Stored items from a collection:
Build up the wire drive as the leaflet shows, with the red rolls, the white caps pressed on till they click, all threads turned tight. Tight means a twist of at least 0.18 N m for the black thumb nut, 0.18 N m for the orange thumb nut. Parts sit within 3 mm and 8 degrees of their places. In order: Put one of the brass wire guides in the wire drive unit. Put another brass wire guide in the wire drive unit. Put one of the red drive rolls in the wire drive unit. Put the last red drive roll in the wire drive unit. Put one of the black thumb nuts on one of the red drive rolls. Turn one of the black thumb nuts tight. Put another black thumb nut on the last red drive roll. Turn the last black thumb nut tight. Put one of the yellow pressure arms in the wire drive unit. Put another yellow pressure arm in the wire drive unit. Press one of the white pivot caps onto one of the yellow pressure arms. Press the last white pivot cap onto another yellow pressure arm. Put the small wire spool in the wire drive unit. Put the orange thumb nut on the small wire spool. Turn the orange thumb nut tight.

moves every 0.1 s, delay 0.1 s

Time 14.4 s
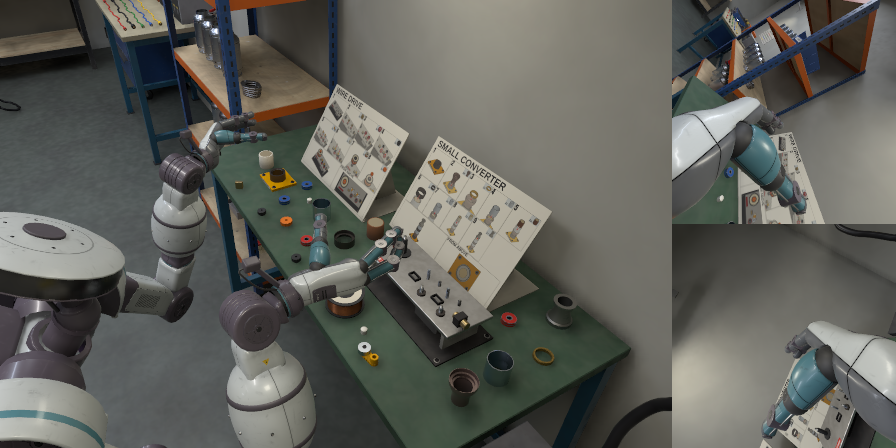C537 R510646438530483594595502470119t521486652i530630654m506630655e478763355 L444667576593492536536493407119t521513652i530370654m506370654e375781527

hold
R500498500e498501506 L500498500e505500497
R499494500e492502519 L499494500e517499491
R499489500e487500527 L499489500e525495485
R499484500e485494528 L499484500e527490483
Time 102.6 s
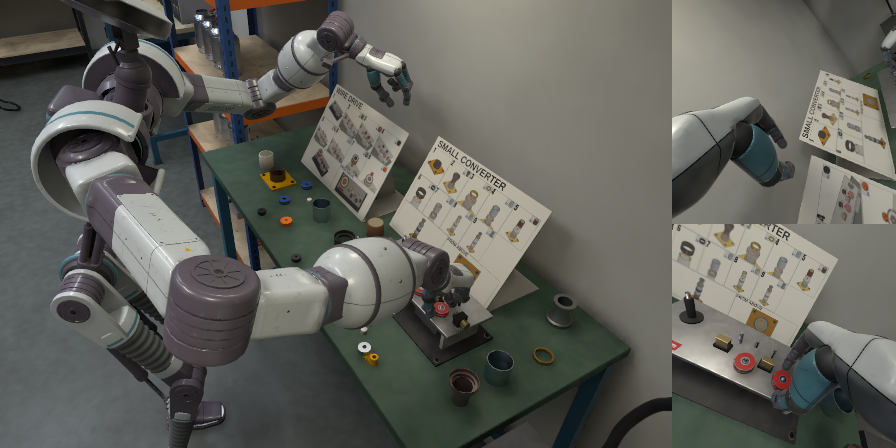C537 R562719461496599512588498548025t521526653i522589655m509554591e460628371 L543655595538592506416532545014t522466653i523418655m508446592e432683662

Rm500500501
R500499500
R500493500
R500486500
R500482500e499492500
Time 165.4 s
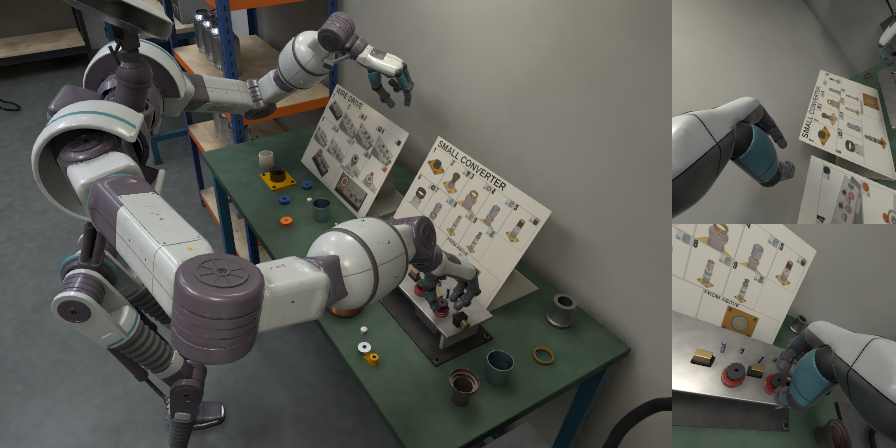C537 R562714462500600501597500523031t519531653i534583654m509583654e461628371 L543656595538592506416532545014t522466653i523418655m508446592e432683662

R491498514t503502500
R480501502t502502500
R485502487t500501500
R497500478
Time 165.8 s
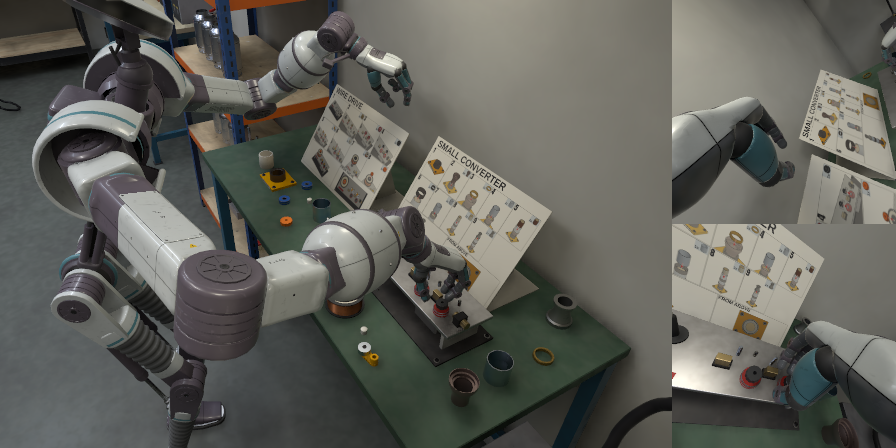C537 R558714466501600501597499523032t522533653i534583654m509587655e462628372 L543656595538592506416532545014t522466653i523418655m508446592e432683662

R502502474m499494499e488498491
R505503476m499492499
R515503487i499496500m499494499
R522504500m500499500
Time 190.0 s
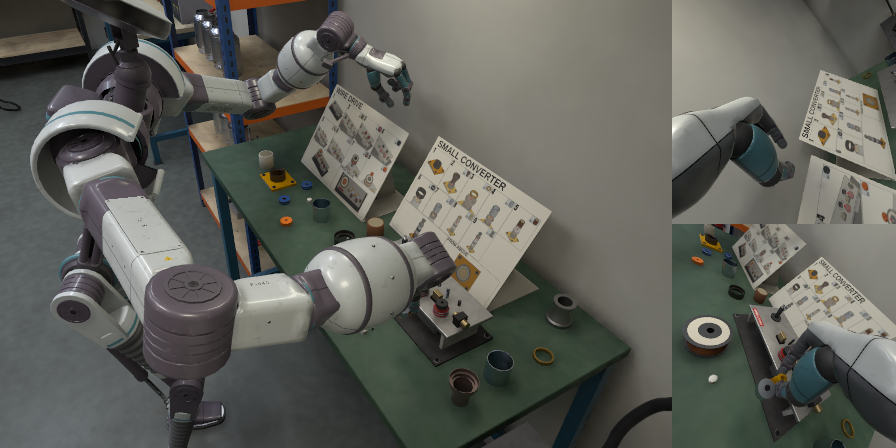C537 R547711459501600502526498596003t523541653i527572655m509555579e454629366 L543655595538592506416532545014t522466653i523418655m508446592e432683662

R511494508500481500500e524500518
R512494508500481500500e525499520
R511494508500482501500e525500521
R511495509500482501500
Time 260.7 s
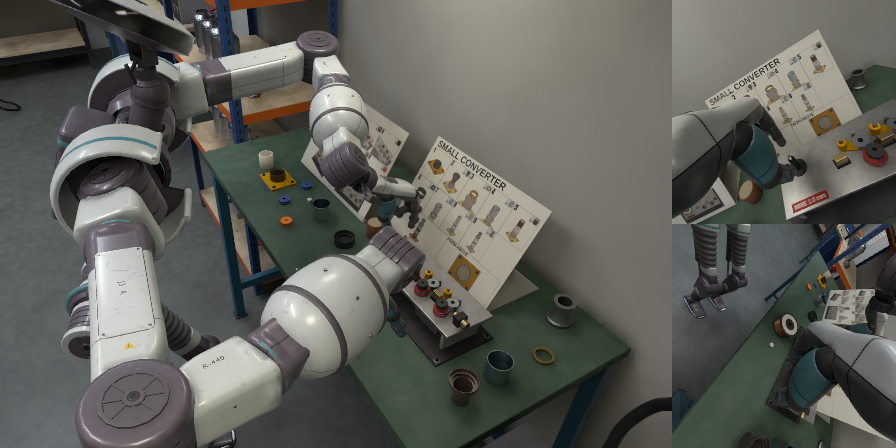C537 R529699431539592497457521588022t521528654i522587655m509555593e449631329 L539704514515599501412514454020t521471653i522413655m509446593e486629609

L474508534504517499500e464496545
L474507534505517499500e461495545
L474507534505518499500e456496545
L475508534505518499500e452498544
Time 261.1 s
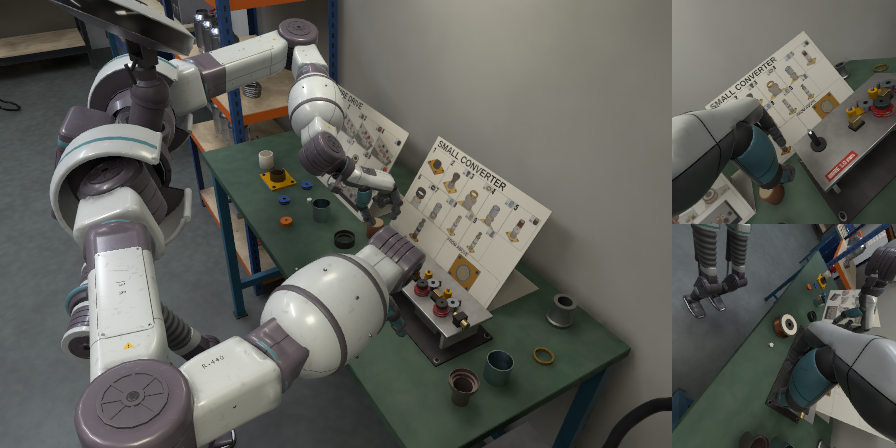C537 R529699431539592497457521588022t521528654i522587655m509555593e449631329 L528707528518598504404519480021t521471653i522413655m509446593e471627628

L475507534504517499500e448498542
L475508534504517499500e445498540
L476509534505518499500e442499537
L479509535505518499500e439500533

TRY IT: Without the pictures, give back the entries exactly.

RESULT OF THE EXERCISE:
Build up the wire drive as the leaflet shows, with the red rolls, the white caps pressed on till they click, all threads turned tight. Tight means a twist of at least 0.18 N m for the black thumb nut, 0.18 N m for the orange thumb nut. Parts sit within 3 mm and 8 degrees of their places. In order: Put one of the brass wire guides in the wire drive unit. Put another brass wire guide in the wire drive unit. Put one of the red drive rolls in the wire drive unit. Put the last red drive roll in the wire drive unit. Put one of the black thumb nuts on one of the red drive rolls. Turn one of the black thumb nuts tight. Put another black thumb nut on the last red drive roll. Turn the last black thumb nut tight. Put one of the yellow pressure arms in the wire drive unit. Put another yellow pressure arm in the wire drive unit. Press one of the white pivot caps onto one of the yellow pressure arms. Press the last white pivot cap onto another yellow pressure arm. Put the small wire spool in the wire drive unit. Put the orange thumb nut on the small wire spool. Turn the orange thumb nut tight.

moves every 0.1 s, delay 0.1 s

Time 14.4 s
C537 R510646438530483594595502470119t521486652i530630654m506630655e478763355 L444667576593492536536493407119t521513652i530370654m506370654e375781527

hold
R500498500e498501506 L500498500e505500497
R499494500e492502519 L499494500e517499491
R499489500e487500527 L499489500e525495485
R499484500e485494528 L499484500e527490483
Time 102.6 s
C537 R562719461496599512588498548025t521526653i522589655m509554591e460628371 L543655595538592506416532545014t522466653i523418655m508446592e432683662

Rm500500501
R500499500
R500493500
R500486500
R500482500e499492500
Time 165.4 s
C537 R562714462500600501597500523031t519531653i534583654m509583654e461628371 L543656595538592506416532545014t522466653i523418655m508446592e432683662

R491498514t503502500
R480501502t502502500
R485502487t500501500
R497500478
Time 165.8 s
C537 R558714466501600501597499523032t522533653i534583654m509587655e462628372 L543656595538592506416532545014t522466653i523418655m508446592e432683662

R502502474m499494499e488498491
R505503476m499492499
R515503487i499496500m499494499
R522504500m500499500
Time 190.0 s
C537 R547711459501600502526498596003t523541653i527572655m509555579e454629366 L543655595538592506416532545014t522466653i523418655m508446592e432683662

R511494508500481500500e524500518
R512494508500481500500e525499520
R511494508500482501500e525500521
R511495509500482501500
Time 260.7 s
C537 R529699431539592497457521588022t521528654i522587655m509555593e449631329 L539704514515599501412514454020t521471653i522413655m509446593e486629609

L474508534504517499500e464496545
L474507534505517499500e461495545
L474507534505518499500e456496545
L475508534505518499500e452498544
Time 261.1 s
C537 R529699431539592497457521588022t521528654i522587655m509555593e449631329 L528707528518598504404519480021t521471653i522413655m509446593e471627628

L475507534504517499500e448498542
L475508534504517499500e445498540
L476509534505518499500e442499537
L479509535505518499500e439500533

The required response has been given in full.